Auch deshalb war es nicht verwunderlich, dass die Spitze der Regierungspartei nun das Gespräch mit ihm suchte. Hatte Melnyk mit seinem Laut-Sein, seinem Frust-Rauslassen, seiner Kritik und und seinen Twitter-Streits Erfolg?

Ein Überblick:

Irritationen um das Treffen

Saskia Esken und Lars Klingbeil, die beiden Vorsitzenden der SPD hatten es zu Beginn der Woche so aussehen lassen, als würden sie sich am Dienstag mit dem ukrainischen Botschafter Andrij Melnyk in Berlin treffen. Dabei wollte man sich offenbar endlich mal aussprechen, nachdem es in den vergangenen Tagen mehrere öffentlich ausgetragene Streits zwischen Melnyk und verschiedenen SPD-Mitgliedern gab.
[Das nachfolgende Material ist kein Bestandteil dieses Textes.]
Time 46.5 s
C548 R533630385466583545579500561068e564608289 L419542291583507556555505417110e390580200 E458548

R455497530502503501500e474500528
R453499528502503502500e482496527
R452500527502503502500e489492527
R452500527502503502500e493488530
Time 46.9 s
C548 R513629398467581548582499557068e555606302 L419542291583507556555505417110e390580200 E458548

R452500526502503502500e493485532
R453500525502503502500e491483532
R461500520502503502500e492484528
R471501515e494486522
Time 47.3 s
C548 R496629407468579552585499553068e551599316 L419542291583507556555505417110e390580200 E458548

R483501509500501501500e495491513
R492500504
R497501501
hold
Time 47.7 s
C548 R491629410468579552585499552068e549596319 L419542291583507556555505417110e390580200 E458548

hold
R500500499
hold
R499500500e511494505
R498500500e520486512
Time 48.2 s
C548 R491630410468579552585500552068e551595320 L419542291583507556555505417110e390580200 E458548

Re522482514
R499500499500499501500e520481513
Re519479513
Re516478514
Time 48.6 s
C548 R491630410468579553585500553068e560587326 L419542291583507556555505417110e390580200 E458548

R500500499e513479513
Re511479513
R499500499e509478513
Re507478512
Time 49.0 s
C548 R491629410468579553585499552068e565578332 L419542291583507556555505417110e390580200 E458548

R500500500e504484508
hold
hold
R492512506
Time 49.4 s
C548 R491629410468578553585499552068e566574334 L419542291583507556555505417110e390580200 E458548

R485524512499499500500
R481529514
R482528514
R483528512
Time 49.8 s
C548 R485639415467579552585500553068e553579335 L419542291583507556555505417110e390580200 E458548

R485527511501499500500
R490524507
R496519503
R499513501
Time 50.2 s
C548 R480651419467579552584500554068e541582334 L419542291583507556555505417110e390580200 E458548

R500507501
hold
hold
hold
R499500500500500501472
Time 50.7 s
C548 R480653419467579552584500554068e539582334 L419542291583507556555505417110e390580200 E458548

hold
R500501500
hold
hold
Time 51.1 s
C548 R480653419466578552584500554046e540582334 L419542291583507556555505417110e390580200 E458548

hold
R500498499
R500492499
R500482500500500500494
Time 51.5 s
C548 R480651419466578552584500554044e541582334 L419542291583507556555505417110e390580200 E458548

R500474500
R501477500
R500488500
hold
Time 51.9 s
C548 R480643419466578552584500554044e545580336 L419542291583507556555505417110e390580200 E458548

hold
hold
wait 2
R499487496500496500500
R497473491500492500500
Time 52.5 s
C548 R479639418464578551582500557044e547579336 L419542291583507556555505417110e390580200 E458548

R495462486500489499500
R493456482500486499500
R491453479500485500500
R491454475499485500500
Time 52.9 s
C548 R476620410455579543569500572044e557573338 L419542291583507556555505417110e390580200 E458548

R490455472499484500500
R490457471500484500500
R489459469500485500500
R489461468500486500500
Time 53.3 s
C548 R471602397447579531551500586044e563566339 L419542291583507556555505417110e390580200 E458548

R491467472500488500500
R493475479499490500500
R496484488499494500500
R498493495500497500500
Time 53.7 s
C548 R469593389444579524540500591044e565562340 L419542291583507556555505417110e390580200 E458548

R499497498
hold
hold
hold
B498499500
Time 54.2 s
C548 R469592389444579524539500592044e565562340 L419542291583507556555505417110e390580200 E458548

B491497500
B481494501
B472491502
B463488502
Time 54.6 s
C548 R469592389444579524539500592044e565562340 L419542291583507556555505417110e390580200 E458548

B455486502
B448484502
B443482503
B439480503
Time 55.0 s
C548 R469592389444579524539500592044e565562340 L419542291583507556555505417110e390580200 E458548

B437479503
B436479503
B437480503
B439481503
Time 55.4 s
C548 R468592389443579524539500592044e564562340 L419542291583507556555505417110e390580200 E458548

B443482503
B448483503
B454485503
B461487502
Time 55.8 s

Dienstag hatte das Treffen dann aber gar nicht stattgefunden, obwohl Esken es in einem Tweet so wirken ließ.

Erst nachdem Melnyk einen eigenen Tweet absetzte, zeigte sich: Es hatte das Treffen noch gar nicht gegeben, das Bild, das Esken postete, war von einem früheren Treffen Anfang April.

Stille nach dem Gespräch

Dann gab es offensichtlich dieses Treffen. Am Mittwoch. Zunächst einmal blieb es still darum. Niemand meckerte, niemand lobte. Es wurde Stillschweigen vereinbart.

Klingbeil war bei diesem Treffen doch nicht dabei, gab allerdings am Donnerstagmorgen ein Interview im ZDF darüber. Darin lobte er das Gespräch. "Das ist ein konstruktiver Austausch. Wir sind nicht immer einer Meinung, aber wir reden in der Sache gut."

Klingbeil äußerte auch Verständnis für Melnyk, der in der Vergangenheit immer wieder gegen die SPD wetterte und dabei auch öffentlich mit einigen Parteimitgliedern gestritten hatte.

Er sagte:

"Herr Melnyk ist der Botschafter eines Landes, das gerade brutal angegriffen wird. In der Ukraine sterben jeden Tag Menschen. Die Ukraine soll vernichtet werden von Wladimir Putin. Das hat er jetzt mehrere Male öffentlich erklärt. Und da verstehe ich doch, dass ein Botschafter sich auch emotional äußert, dass man Druck macht."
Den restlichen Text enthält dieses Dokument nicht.